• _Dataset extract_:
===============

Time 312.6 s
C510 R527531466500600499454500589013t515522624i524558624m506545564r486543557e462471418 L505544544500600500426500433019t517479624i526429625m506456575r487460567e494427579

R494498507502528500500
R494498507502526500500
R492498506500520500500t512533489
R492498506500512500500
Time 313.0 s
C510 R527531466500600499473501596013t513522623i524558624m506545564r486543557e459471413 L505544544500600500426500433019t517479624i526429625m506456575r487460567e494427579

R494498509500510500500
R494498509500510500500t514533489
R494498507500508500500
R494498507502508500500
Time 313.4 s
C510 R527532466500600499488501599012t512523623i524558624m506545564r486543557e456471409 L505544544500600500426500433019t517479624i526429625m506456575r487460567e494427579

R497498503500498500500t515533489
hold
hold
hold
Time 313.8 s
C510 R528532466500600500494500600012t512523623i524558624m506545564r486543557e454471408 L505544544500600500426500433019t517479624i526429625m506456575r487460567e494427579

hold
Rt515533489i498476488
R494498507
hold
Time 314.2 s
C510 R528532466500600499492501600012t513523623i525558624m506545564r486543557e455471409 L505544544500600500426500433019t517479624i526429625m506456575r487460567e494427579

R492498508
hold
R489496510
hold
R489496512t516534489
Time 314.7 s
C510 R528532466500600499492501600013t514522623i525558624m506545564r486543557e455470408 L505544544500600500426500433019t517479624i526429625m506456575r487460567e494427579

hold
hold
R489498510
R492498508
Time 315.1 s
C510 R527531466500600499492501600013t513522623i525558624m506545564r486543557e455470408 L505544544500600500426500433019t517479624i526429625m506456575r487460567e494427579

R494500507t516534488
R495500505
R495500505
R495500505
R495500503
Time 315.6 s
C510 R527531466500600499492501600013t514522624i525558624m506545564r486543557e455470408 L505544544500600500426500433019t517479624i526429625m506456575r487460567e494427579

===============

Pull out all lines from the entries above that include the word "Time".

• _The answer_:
Time 312.6 s
Time 313.0 s
Time 313.4 s
Time 313.8 s
Time 314.2 s
Time 314.7 s
Time 315.1 s
Time 315.6 s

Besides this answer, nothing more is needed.